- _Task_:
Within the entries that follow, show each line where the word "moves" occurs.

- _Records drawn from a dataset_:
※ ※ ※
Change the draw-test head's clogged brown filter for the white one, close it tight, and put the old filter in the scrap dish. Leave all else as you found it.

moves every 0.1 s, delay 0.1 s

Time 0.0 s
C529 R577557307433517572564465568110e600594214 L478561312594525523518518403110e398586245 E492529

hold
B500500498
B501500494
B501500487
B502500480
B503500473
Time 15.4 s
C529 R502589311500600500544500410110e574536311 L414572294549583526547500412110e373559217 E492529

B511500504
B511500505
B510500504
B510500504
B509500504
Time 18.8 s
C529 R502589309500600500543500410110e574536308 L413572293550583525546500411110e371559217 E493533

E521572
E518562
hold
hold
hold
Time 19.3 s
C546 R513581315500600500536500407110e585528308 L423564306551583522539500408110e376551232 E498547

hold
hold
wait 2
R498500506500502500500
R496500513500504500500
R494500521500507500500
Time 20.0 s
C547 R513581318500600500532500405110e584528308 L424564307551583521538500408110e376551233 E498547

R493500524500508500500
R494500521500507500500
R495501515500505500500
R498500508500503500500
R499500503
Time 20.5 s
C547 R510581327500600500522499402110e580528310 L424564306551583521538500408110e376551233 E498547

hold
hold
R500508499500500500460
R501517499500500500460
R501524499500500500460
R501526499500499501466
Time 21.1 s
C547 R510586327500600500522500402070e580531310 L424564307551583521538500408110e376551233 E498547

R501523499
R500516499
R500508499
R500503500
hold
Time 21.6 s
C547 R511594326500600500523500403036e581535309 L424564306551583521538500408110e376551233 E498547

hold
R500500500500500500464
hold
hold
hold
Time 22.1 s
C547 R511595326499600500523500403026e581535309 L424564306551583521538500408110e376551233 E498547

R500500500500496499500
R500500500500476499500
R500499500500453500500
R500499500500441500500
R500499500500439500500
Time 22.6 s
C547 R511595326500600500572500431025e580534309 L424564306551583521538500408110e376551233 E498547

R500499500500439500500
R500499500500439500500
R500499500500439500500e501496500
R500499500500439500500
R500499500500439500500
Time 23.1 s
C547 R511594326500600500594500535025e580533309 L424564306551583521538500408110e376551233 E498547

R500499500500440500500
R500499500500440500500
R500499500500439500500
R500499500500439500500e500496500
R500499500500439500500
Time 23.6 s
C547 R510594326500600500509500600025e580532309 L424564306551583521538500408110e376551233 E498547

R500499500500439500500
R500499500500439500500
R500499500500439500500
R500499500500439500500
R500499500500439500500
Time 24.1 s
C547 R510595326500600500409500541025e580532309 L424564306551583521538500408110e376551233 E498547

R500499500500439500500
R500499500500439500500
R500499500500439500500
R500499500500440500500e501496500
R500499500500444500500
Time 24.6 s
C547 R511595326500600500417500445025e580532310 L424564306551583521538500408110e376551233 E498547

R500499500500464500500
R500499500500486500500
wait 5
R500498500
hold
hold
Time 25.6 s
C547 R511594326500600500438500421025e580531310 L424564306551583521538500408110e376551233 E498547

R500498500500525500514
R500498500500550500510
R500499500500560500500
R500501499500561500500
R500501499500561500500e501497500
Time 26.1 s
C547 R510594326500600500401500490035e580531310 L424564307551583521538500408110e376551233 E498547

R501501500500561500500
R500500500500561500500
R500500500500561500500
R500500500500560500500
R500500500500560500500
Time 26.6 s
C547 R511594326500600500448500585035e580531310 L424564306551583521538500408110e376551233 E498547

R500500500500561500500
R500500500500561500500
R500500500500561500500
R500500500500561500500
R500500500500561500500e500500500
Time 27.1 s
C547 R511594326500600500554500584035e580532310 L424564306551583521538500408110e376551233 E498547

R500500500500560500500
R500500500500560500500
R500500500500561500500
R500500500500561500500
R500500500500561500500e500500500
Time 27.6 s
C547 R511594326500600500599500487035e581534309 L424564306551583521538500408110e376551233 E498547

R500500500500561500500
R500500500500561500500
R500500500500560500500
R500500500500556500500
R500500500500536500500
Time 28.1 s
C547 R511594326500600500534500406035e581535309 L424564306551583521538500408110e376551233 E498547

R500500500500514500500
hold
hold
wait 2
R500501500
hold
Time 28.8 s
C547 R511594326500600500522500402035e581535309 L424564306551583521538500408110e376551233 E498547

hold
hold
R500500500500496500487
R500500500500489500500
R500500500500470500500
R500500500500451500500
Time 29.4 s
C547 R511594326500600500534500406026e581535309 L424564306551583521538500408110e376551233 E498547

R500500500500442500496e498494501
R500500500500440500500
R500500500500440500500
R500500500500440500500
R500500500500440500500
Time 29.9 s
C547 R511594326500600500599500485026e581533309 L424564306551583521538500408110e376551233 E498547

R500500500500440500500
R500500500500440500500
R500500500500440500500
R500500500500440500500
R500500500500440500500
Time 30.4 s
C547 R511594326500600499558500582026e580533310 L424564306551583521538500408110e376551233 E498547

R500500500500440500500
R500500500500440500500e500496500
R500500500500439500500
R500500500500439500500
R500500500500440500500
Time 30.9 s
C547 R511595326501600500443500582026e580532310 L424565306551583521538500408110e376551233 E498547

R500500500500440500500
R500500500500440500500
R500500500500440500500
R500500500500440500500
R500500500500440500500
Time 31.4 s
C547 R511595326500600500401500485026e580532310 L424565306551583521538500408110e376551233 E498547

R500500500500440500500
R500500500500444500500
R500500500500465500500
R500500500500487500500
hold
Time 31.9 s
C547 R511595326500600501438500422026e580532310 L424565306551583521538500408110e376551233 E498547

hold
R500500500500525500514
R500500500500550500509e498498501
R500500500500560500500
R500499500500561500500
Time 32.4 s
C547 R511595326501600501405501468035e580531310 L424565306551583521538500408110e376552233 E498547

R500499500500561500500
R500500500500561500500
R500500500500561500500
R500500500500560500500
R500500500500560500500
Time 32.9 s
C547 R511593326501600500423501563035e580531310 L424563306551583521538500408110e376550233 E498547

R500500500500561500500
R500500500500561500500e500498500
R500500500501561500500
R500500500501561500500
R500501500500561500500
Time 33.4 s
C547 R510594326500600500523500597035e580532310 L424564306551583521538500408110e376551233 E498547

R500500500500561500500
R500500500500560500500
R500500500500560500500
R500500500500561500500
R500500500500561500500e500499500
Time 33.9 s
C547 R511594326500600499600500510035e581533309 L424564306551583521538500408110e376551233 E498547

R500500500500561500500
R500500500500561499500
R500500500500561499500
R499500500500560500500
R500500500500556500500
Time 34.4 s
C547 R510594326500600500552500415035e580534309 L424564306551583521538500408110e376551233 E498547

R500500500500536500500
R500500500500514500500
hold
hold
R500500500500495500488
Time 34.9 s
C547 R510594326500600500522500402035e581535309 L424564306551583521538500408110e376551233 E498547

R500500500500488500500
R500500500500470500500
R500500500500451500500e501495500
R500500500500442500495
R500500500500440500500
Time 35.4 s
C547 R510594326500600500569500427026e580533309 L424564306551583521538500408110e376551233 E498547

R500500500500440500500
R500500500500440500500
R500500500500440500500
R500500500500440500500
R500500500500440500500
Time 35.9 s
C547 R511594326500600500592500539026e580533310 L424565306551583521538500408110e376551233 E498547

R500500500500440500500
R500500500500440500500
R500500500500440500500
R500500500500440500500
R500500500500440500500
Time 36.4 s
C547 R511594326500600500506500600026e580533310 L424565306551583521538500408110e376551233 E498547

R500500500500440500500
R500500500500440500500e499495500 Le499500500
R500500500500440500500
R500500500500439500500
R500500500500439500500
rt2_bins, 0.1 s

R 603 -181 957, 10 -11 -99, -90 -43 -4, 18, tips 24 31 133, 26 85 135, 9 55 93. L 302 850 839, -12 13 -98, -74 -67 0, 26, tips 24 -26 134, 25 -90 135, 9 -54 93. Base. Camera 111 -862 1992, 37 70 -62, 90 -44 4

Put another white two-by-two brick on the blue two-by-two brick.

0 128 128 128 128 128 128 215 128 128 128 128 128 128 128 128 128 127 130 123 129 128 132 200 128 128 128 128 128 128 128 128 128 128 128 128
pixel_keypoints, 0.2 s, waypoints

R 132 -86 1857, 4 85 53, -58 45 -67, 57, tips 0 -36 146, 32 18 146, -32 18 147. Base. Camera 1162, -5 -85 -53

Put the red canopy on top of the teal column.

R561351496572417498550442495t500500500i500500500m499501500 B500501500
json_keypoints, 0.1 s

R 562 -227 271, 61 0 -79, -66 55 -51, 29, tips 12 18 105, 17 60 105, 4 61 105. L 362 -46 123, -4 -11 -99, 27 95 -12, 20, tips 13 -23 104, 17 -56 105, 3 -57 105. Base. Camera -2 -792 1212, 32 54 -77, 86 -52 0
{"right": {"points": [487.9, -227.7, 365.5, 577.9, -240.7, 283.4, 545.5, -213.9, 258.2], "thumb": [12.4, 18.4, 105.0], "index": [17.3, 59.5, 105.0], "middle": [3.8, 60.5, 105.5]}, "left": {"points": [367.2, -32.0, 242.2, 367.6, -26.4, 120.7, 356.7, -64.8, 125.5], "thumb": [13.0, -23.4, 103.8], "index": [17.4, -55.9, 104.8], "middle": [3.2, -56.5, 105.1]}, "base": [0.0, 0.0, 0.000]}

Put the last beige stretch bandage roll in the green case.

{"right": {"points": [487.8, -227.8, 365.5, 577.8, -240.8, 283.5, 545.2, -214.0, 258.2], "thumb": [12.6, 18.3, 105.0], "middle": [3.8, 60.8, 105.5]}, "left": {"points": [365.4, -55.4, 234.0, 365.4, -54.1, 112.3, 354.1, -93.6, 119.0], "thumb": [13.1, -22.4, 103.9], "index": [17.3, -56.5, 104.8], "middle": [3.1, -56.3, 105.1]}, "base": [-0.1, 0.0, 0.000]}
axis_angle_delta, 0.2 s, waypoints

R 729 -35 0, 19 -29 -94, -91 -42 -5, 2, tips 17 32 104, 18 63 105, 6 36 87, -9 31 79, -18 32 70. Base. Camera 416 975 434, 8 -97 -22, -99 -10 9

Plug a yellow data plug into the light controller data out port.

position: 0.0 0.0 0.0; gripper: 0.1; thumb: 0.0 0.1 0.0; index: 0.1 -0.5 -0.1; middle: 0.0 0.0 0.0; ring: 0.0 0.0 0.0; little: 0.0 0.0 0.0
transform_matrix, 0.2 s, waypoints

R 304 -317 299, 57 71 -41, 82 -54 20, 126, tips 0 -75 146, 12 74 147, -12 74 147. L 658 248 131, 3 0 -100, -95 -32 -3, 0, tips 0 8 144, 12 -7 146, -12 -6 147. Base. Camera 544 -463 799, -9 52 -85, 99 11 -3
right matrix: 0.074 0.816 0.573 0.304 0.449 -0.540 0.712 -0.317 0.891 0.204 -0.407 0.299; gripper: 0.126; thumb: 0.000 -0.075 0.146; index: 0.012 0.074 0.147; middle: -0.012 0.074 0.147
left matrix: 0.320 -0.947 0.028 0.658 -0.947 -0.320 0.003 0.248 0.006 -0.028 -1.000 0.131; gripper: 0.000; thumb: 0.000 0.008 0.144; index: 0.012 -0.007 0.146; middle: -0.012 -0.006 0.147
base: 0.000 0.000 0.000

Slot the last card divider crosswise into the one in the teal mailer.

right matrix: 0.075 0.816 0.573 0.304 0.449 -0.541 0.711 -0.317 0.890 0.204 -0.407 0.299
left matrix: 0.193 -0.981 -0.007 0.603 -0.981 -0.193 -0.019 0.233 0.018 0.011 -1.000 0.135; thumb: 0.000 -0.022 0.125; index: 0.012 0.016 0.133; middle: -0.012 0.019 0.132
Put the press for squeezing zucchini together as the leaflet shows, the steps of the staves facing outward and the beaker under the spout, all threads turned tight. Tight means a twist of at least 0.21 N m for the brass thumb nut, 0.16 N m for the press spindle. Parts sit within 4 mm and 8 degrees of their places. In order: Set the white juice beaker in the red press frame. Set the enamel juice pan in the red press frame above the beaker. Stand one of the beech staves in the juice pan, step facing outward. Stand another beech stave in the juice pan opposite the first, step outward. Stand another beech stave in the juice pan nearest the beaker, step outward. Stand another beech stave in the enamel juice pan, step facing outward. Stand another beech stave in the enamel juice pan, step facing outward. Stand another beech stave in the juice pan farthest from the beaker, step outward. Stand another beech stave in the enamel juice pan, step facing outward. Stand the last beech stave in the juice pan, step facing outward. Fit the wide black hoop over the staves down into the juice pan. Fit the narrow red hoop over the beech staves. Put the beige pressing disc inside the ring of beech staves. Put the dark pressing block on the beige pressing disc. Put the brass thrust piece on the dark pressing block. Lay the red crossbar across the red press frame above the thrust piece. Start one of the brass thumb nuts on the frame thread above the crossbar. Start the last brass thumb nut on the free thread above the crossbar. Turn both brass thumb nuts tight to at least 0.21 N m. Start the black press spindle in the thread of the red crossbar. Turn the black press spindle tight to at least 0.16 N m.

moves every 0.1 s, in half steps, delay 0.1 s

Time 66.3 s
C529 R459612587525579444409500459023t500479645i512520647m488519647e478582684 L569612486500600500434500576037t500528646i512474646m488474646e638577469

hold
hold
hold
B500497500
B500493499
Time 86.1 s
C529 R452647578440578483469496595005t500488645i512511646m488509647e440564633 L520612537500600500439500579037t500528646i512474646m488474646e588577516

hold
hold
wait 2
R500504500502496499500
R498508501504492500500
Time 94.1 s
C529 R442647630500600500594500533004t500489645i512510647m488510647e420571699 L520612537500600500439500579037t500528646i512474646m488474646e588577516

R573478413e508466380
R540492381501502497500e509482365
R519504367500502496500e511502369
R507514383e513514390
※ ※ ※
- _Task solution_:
moves every 0.1 s, delay 0.1 s
moves every 0.1 s, in half steps, delay 0.1 s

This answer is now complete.